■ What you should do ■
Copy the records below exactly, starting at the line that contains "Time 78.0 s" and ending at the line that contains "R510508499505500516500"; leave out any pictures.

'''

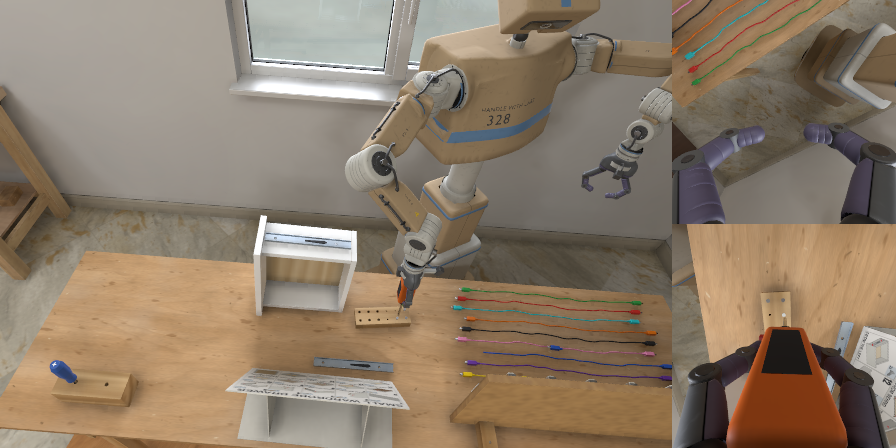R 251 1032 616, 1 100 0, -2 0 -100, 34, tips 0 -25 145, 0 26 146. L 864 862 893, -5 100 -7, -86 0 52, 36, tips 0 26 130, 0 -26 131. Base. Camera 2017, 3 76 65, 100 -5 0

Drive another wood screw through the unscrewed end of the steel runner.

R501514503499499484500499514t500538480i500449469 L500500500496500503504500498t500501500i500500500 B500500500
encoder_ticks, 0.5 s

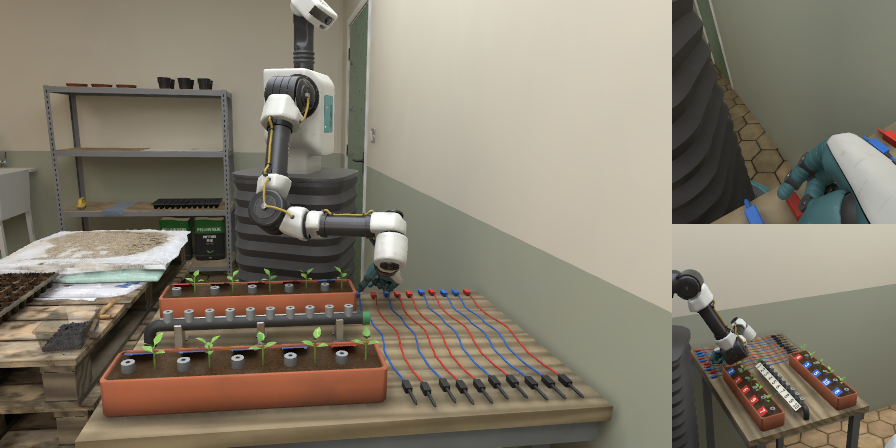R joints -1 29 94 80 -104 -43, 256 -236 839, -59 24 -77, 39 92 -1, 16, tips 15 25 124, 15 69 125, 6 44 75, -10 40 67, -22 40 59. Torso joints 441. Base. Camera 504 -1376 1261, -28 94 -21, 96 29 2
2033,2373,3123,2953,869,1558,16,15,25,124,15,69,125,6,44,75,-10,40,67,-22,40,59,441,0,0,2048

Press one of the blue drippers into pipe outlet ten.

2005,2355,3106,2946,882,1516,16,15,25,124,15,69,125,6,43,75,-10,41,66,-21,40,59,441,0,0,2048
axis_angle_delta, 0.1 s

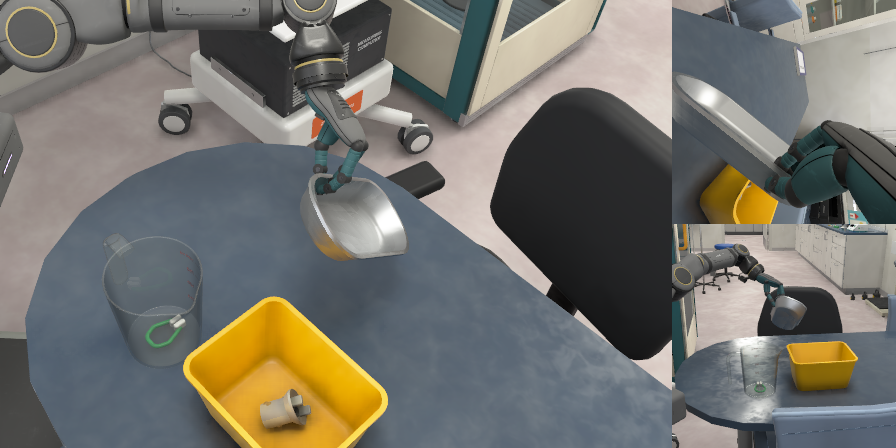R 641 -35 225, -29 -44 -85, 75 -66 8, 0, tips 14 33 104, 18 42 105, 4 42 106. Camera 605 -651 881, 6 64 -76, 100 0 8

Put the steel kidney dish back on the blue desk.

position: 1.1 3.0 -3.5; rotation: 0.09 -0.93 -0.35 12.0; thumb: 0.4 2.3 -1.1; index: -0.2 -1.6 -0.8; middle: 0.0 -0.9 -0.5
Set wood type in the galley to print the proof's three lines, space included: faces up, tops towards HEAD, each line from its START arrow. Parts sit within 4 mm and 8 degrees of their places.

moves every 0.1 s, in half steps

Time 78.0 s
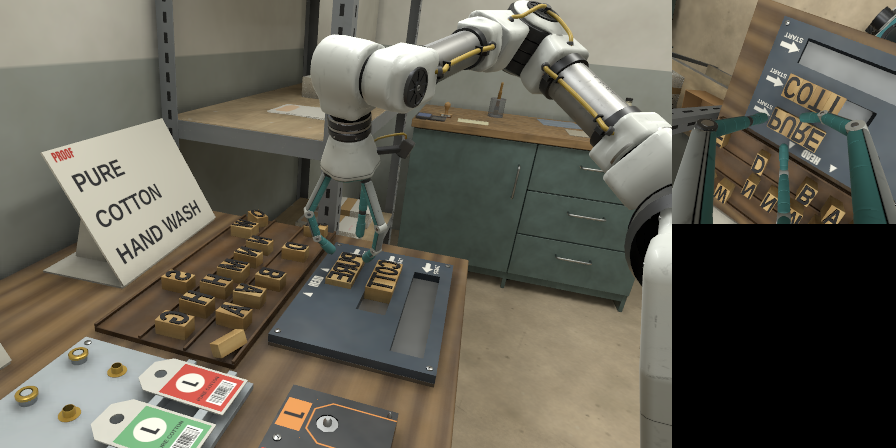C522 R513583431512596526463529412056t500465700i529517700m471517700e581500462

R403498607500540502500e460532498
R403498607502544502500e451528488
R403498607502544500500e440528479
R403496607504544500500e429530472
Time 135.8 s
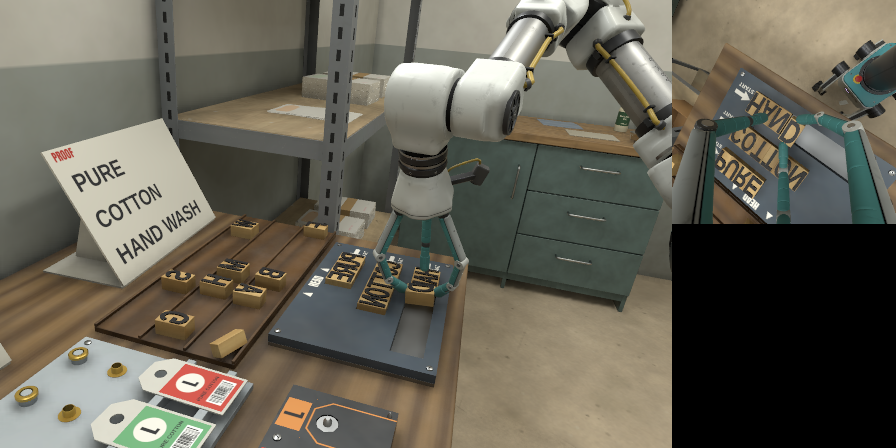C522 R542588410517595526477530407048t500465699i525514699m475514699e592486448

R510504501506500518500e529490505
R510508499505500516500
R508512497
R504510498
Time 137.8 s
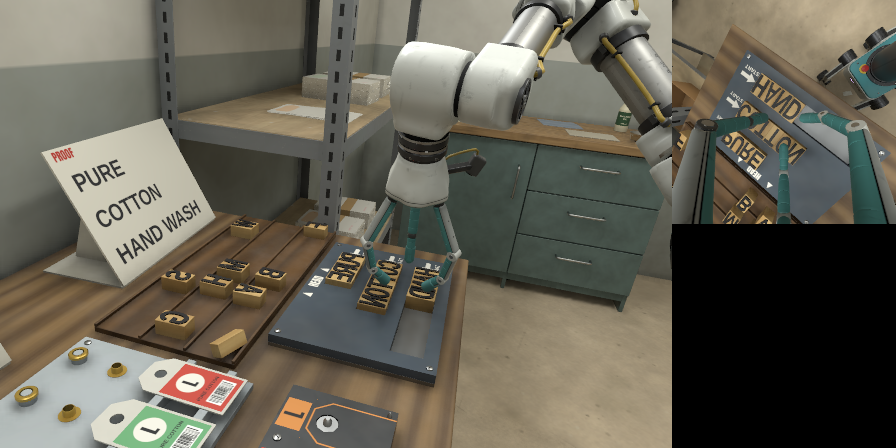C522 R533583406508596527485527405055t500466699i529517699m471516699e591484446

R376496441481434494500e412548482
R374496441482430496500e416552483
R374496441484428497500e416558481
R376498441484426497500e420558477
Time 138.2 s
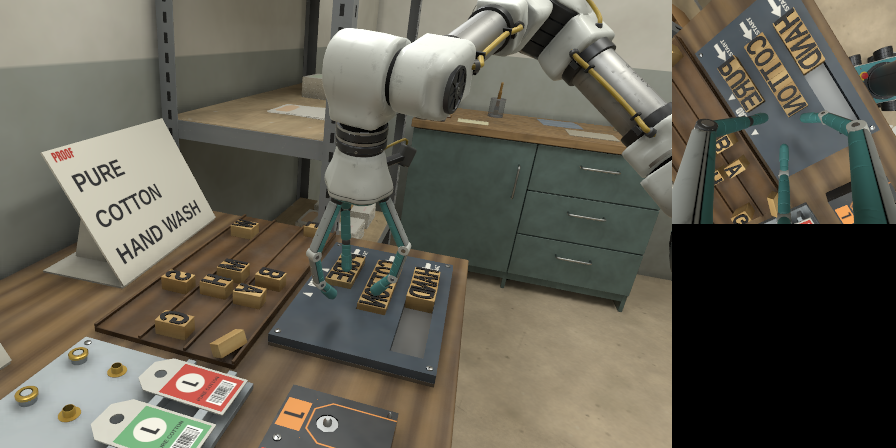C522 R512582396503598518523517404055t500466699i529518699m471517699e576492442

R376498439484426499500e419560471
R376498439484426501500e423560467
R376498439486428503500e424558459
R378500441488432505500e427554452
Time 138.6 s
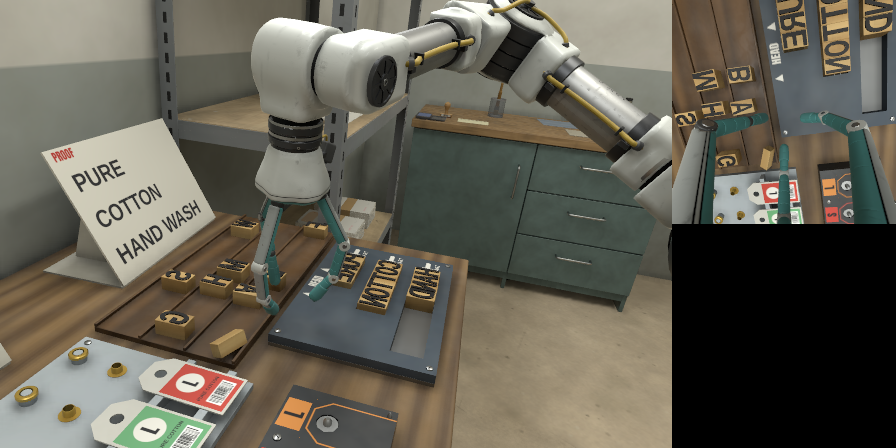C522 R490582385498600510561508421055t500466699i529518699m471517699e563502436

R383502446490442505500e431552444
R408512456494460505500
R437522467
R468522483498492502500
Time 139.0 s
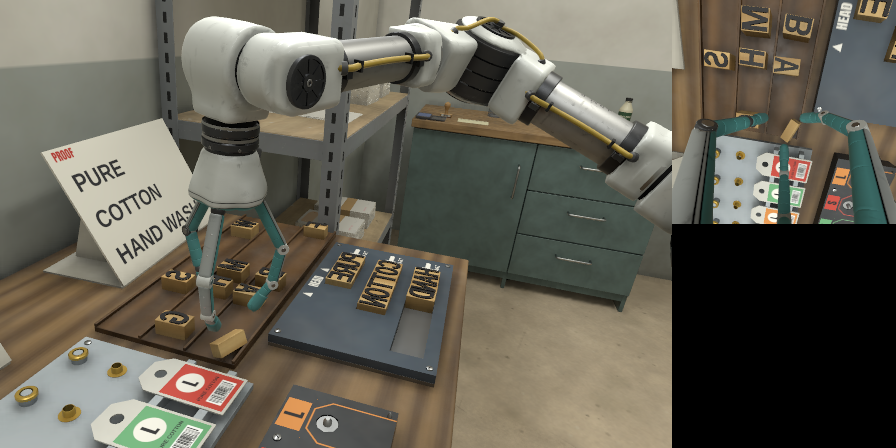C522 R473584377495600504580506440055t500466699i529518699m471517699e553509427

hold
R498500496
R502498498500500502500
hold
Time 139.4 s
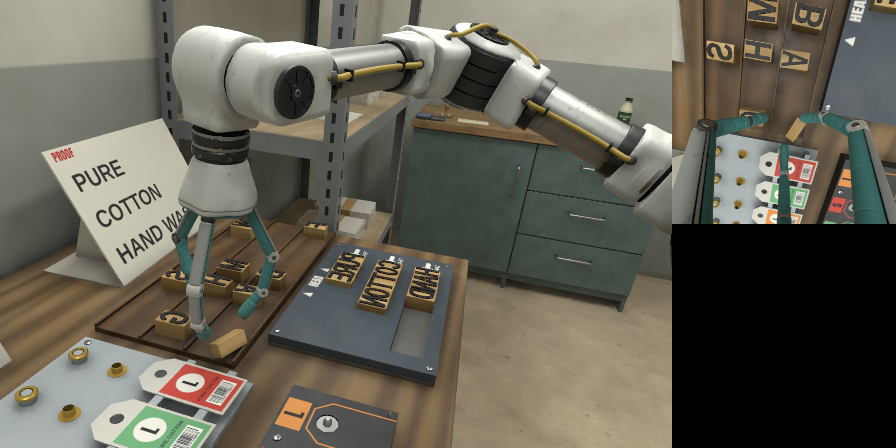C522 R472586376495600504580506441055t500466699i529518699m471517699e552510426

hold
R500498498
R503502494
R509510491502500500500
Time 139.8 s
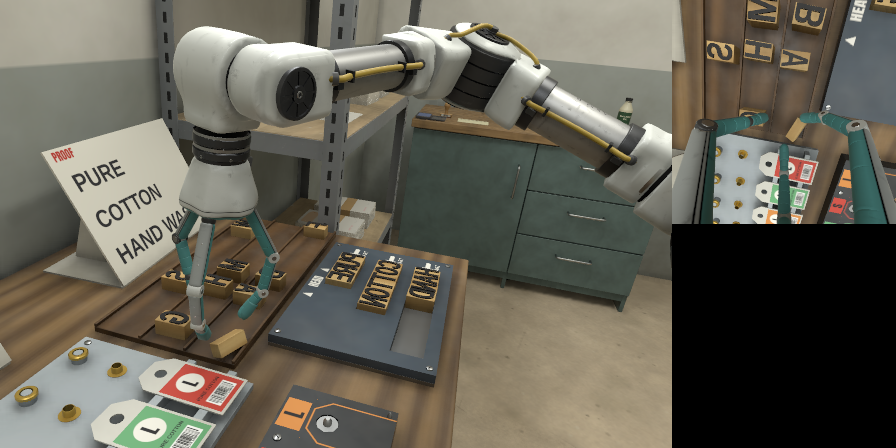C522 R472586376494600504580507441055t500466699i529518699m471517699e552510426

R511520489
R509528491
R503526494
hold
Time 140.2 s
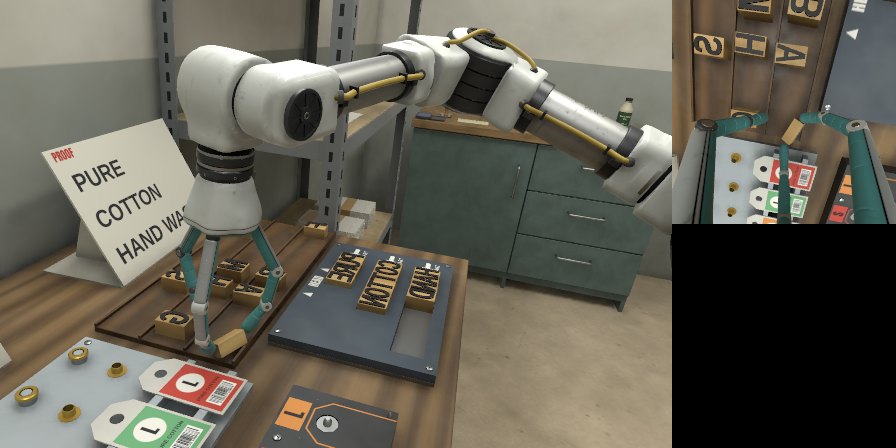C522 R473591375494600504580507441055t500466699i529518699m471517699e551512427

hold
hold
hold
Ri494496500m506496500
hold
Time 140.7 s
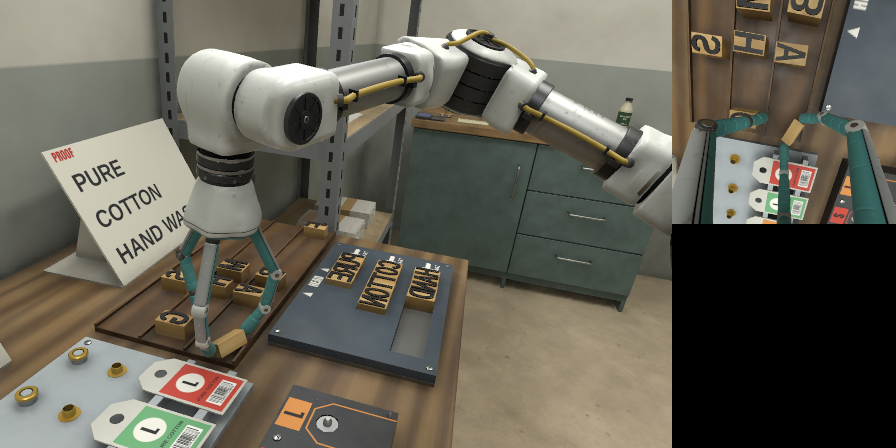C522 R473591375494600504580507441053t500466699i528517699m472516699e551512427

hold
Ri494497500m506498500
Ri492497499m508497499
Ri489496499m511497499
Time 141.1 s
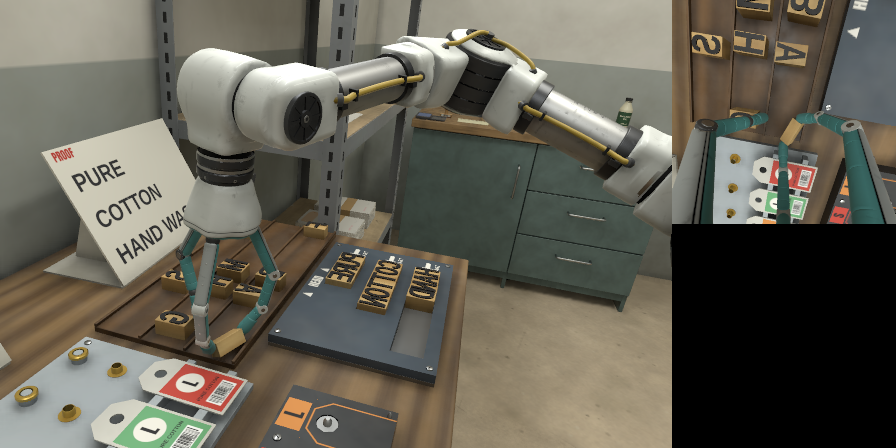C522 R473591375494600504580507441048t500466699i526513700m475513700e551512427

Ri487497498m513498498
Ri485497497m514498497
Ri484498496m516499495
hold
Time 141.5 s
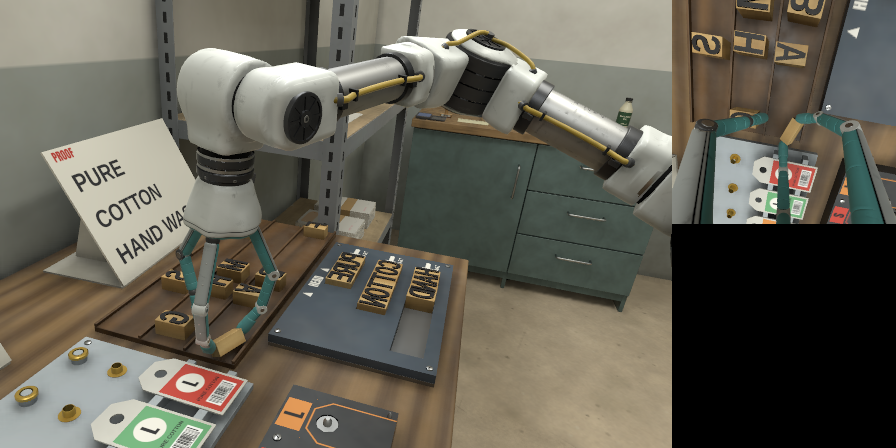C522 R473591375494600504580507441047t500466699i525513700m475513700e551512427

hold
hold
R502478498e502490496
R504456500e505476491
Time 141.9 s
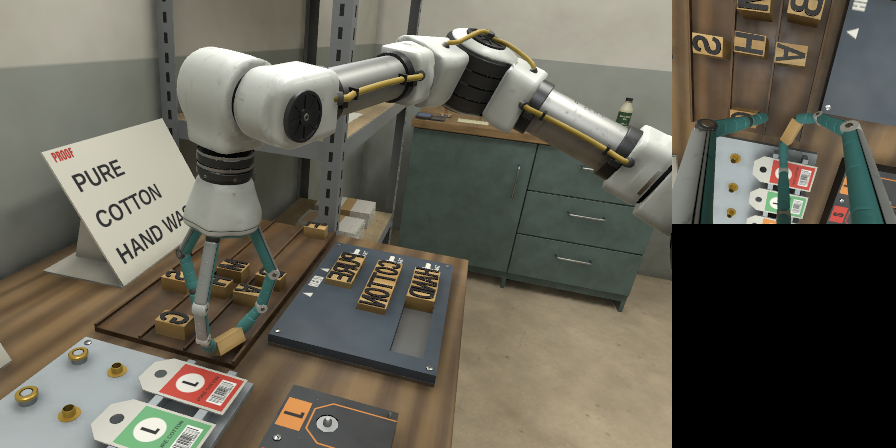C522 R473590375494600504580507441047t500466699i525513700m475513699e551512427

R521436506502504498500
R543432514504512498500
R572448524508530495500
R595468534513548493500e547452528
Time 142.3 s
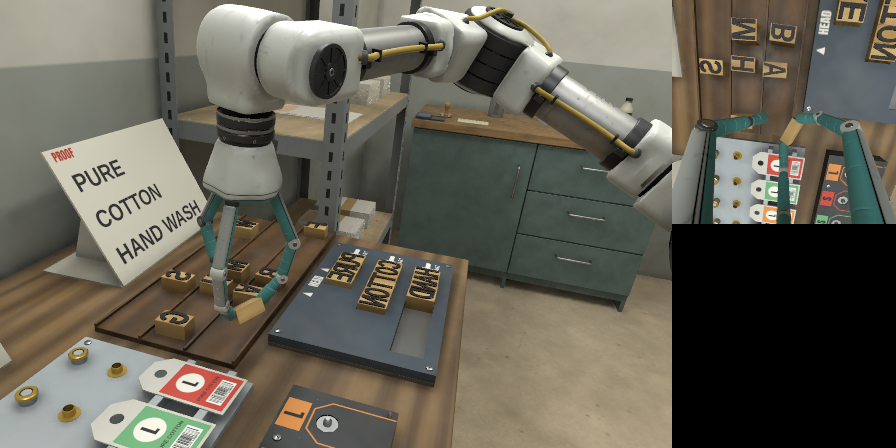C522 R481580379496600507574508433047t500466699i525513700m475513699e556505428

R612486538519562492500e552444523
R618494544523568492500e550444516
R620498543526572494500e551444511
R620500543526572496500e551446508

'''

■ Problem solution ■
Time 78.0 s
C522 R513583431512596526463529412056t500465700i529517700m471517700e581500462

R403498607500540502500e460532498
R403498607502544502500e451528488
R403498607502544500500e440528479
R403496607504544500500e429530472
Time 135.8 s
C522 R542588410517595526477530407048t500465699i525514699m475514699e592486448

R510504501506500518500e529490505
R510508499505500516500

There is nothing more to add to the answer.